Peggy A. Holloway, Omaha
Example of white blindness
Allen Thomsen’s June 19 Pulse comments regarding the closing of the 11-Worth restaurant give a perfect window into white blindness. Mr. Thomsen upends his whole argument in his last paragraph. “Everyone connected to this restaurant, customers and employees alike, has been irreparably harmed. This is blamed on a stupid, thoughtless Facebook posting, and a menu named after a Civil War general. How in the world has this harmed the demonstrators?” (Italics added).
That “stupid, thoughtless” Facebook post encouraged using lethal force against protesters. “Stupid” and “thoughtless” hardly seem strong enough adjectives to describe Tony Junior’s comments. And that menu item named after a Civil War general? Mr. Thomsen forgot to mention that the general was the commander of the Confederate Army, a man who used his significant military prowess to try and destroy the very Constitution he had pledged to defend, at the cost of hundreds of thousands of lives, and for the sole purpose of protecting the institution that enslaved millions.
“How in the world has this harmed the demonstrators,” asks Mr. Thomsen. The answer is, in every conceivable way! It is the public and private expression of such contempt for the lives of not only blacks but those of all the marginalized groups in our society.

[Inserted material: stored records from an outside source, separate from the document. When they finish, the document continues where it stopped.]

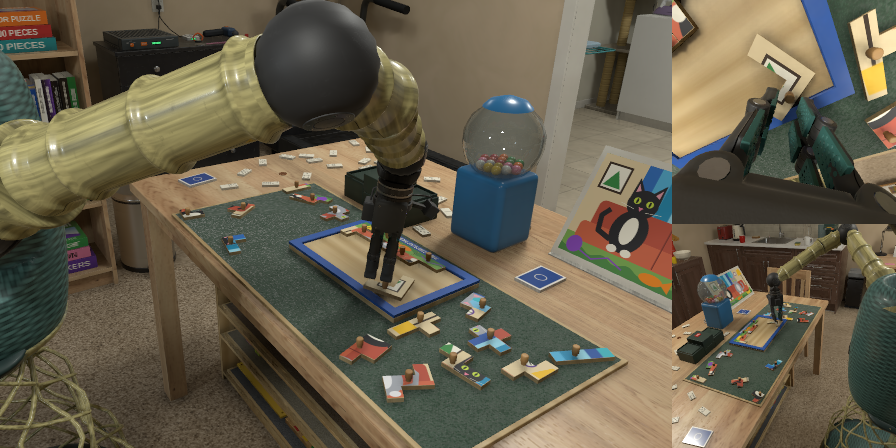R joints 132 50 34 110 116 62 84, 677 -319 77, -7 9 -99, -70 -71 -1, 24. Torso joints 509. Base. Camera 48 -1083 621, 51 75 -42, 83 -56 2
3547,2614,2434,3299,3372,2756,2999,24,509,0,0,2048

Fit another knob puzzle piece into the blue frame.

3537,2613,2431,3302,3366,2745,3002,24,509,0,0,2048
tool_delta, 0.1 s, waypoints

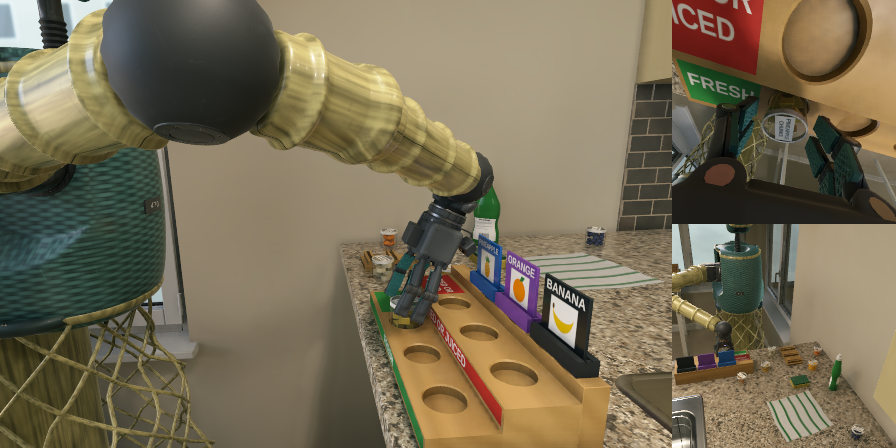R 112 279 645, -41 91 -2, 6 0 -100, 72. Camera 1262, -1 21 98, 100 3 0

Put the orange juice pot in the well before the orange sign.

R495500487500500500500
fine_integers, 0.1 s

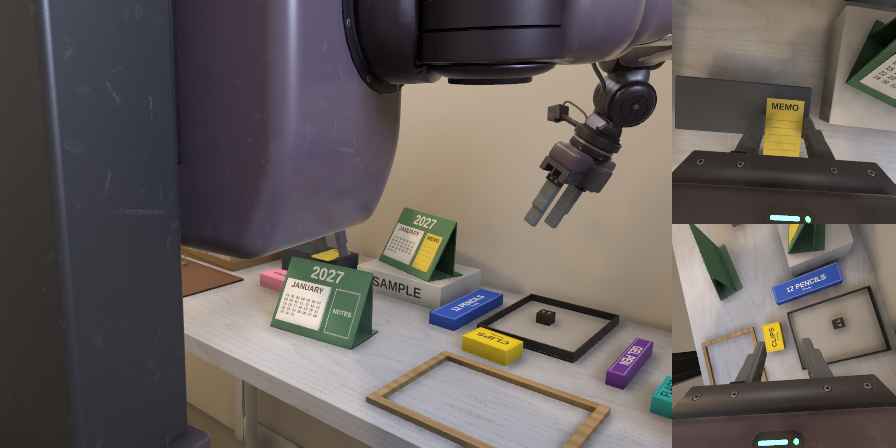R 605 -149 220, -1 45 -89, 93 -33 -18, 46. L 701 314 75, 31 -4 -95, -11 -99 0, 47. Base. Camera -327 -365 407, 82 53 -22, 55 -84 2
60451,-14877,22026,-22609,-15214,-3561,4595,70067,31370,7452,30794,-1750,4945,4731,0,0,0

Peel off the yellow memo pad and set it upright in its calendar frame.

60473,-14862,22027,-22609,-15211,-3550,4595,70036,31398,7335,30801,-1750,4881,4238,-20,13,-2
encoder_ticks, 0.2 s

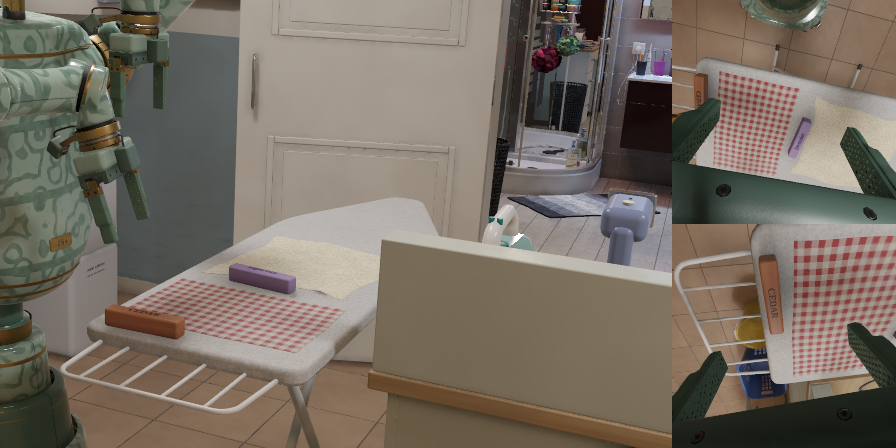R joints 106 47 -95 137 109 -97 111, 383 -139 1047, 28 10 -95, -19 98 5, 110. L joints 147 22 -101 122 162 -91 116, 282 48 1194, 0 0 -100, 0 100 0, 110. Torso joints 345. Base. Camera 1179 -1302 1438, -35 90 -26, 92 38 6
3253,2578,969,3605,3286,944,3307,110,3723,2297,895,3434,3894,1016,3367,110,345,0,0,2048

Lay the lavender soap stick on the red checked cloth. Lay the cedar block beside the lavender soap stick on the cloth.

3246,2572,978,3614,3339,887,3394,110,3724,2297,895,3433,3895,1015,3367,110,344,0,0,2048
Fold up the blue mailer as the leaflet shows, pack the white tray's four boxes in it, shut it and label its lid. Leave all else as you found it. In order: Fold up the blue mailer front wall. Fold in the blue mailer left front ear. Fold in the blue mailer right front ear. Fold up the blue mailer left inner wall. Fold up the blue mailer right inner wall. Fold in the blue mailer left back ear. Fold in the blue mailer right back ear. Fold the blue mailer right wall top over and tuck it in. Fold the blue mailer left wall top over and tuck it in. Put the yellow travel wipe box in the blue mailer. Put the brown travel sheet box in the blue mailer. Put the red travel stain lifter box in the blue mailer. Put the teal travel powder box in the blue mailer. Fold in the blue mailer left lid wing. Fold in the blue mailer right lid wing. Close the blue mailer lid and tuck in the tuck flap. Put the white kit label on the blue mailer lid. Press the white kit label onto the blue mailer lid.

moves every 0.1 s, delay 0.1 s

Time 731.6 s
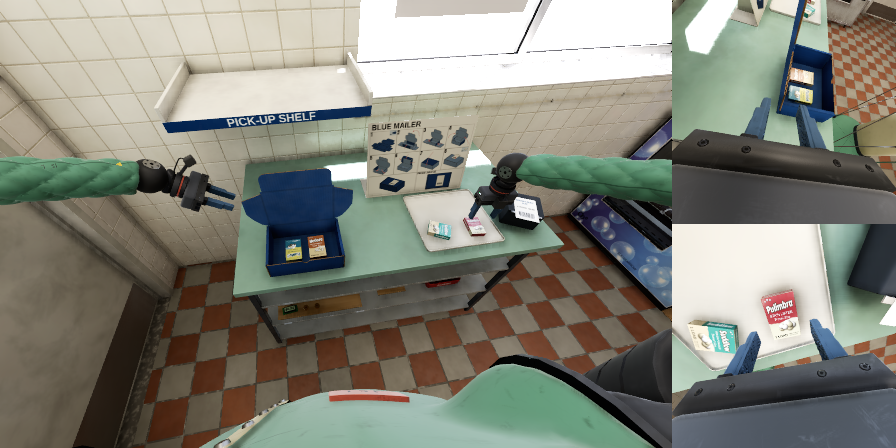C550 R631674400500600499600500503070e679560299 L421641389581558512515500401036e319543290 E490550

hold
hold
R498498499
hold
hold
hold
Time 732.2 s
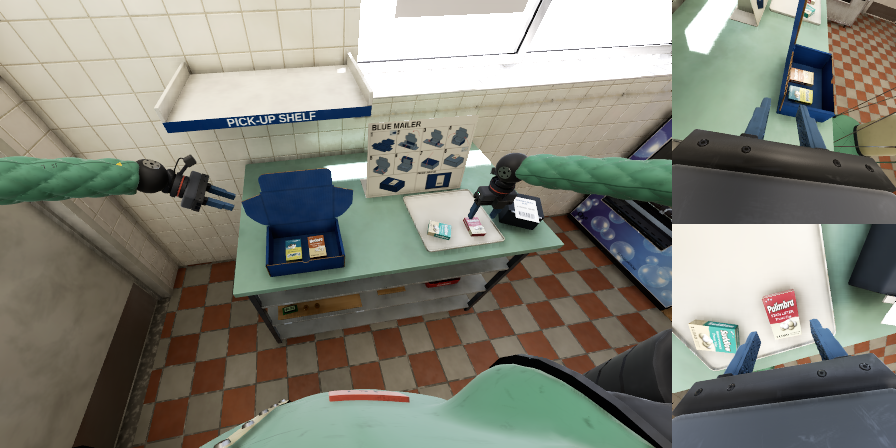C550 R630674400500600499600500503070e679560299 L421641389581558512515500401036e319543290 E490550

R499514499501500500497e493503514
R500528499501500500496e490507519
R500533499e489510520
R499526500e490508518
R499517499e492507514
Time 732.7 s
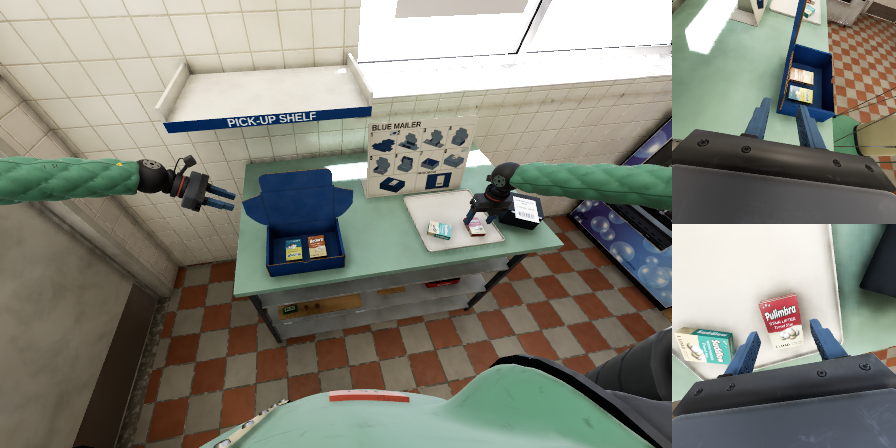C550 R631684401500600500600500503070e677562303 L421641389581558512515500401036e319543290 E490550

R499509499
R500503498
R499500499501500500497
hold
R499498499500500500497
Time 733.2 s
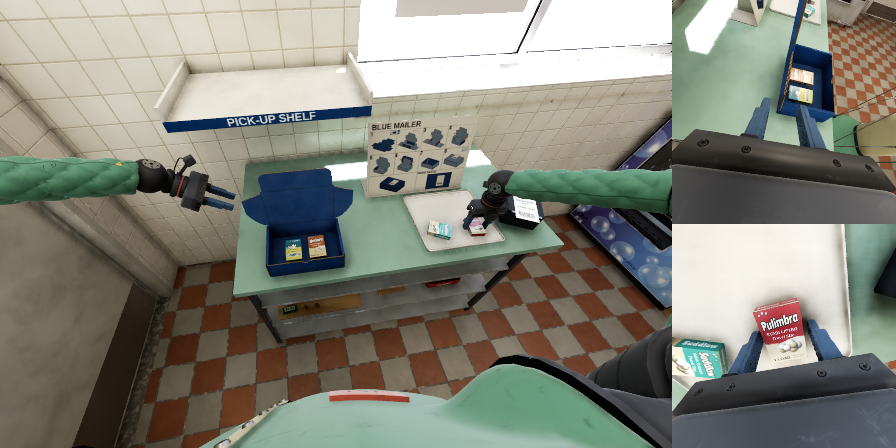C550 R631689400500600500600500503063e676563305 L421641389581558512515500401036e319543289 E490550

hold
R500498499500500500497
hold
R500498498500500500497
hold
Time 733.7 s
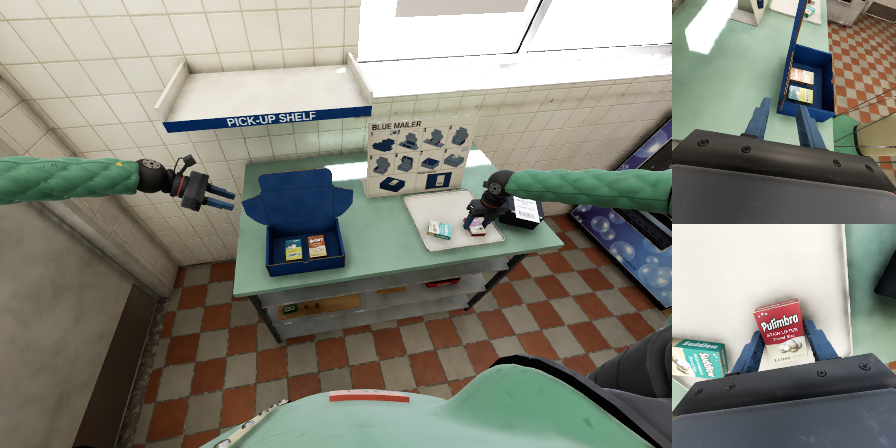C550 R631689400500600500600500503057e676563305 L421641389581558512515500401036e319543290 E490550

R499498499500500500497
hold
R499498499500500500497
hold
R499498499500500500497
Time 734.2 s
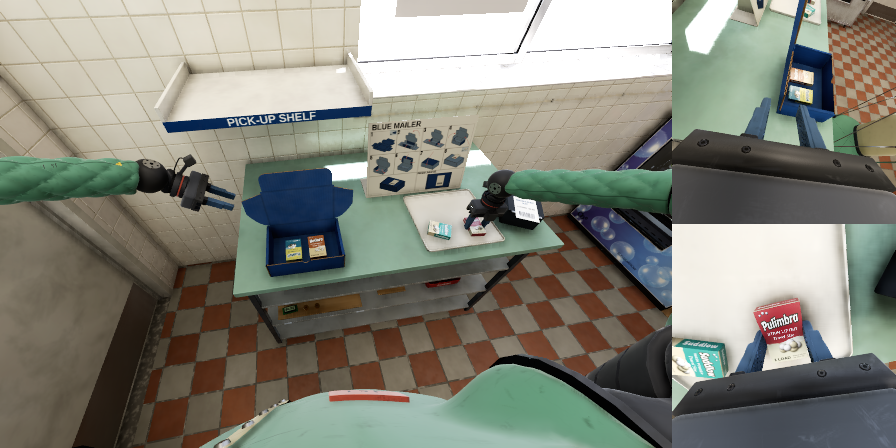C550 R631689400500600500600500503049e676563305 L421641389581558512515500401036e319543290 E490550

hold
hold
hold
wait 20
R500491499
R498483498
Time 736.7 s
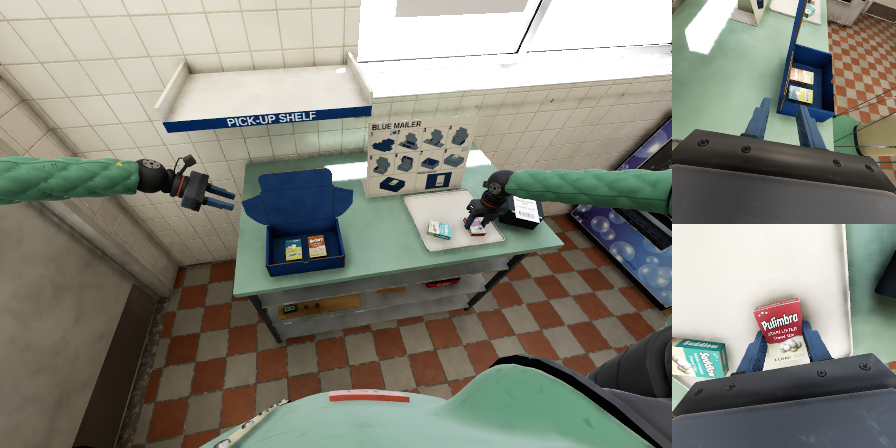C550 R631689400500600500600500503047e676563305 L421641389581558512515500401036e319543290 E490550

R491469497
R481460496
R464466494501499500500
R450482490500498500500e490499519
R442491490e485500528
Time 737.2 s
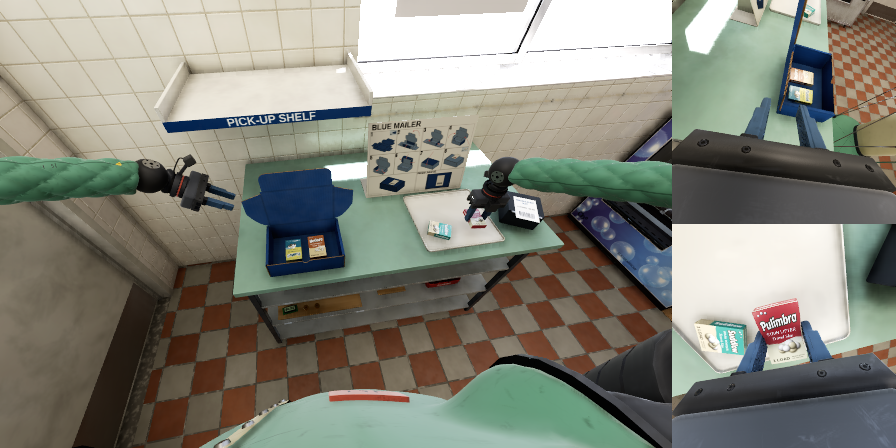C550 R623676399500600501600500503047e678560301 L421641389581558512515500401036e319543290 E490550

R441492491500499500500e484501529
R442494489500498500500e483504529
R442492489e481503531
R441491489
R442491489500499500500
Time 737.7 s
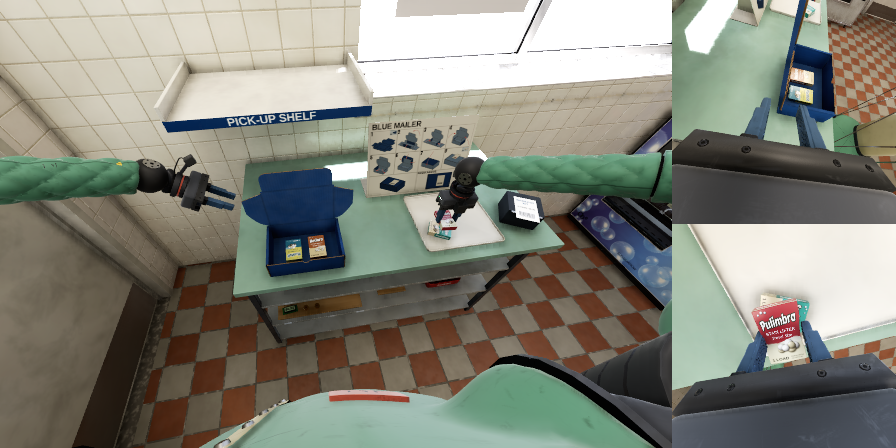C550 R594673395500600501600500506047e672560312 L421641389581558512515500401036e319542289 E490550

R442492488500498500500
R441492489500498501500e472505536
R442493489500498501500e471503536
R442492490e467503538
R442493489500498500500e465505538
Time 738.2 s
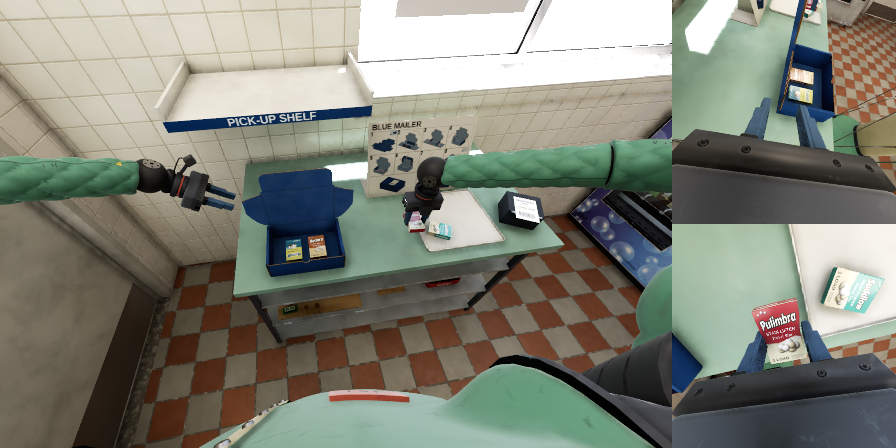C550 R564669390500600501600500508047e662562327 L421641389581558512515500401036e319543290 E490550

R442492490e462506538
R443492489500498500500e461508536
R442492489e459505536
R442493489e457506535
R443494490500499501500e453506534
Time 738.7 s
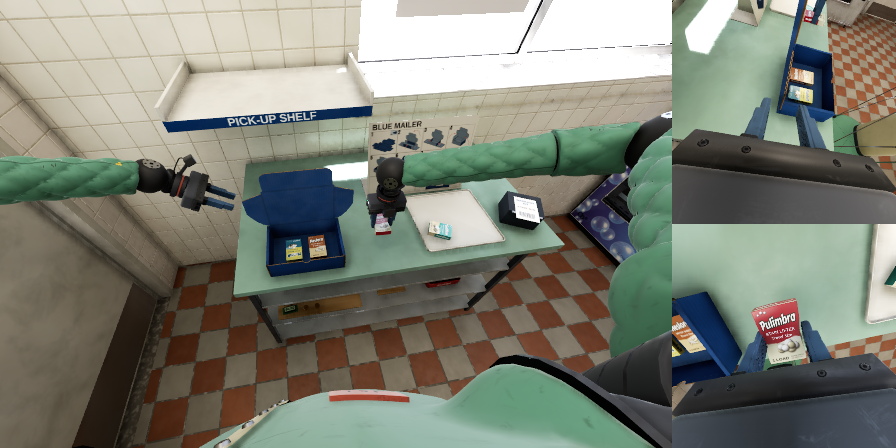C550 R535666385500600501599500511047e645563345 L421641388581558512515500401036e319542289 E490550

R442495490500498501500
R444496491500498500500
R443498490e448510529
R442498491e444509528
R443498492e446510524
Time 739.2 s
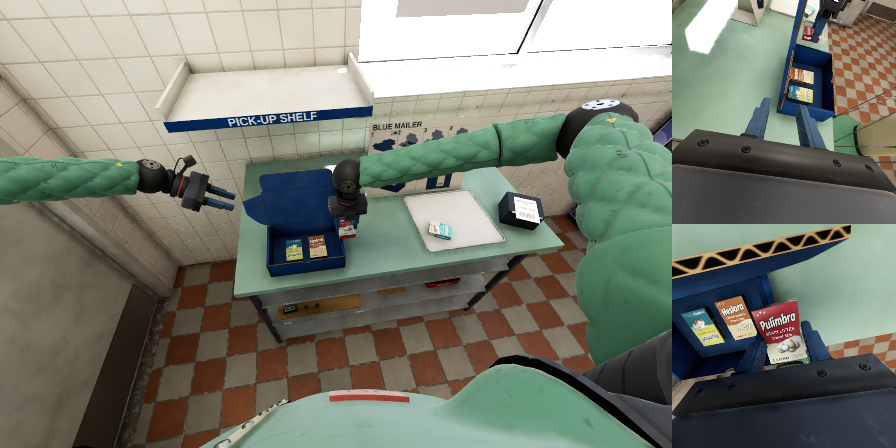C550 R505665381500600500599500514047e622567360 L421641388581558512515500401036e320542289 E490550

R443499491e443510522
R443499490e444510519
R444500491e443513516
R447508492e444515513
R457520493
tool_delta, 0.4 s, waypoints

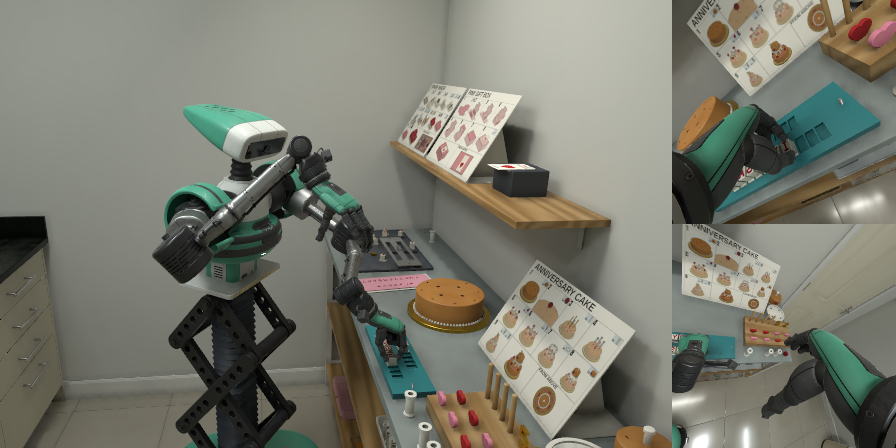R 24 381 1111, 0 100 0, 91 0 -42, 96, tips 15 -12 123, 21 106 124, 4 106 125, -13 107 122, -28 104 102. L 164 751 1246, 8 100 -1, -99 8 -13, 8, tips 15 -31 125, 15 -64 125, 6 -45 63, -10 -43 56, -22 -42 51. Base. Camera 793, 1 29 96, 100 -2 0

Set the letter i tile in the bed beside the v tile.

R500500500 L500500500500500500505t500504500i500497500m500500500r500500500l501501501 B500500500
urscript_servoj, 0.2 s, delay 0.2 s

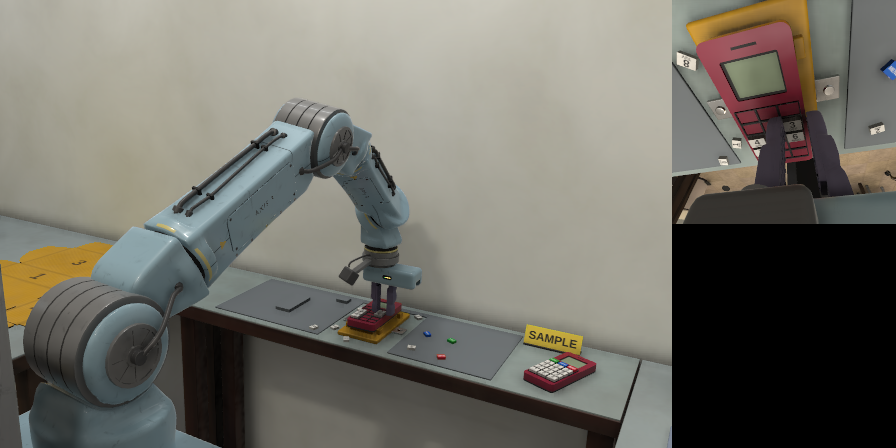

To describe the customers and employees of 11-Worth being “irreparably harmed” by the demonstrators is not just laughable, it is obscene. The only harm they have encountered is from Mr. Caniglia’s unwillingness to apologize for the racist remarks of his son and his own use of a disgusting, racist symbol of oppression on his menu. Tell me, Mr. Caniglia, would you eat in a restaurant that had a dish named after Mussolini on the menu?
Rev. Richard Lane Bailey, Plattsmouth, Neb.
The Caniglia family restaurants have been a mainstay in the Omaha community for many years. My wife and I and friends went to the 11-Worth Café for breakfast on Sunday mornings many times over the past several years, and it was always crowded. We even enjoyed waiting for a table while we chatted with others who were white, black and shades in between. The food was great and in large portions and not expensive. The wait staff was friendly and efficient and also white, black and shades in between.
We were waiting for the coronavirus to slow down before returning and are now very disappointed that we never will.
One never knows if a “peaceful protest” will actually be peaceful and safe. Just the threat of violence can be damaging to businesses where they occur. So, to protest organizer David Mitchell and your followers, you were successful in winning your feud with the Caniglia family, putting a good and popular restaurant out of business and making a number of good people unemployed. I bet you’re proud of yourselves.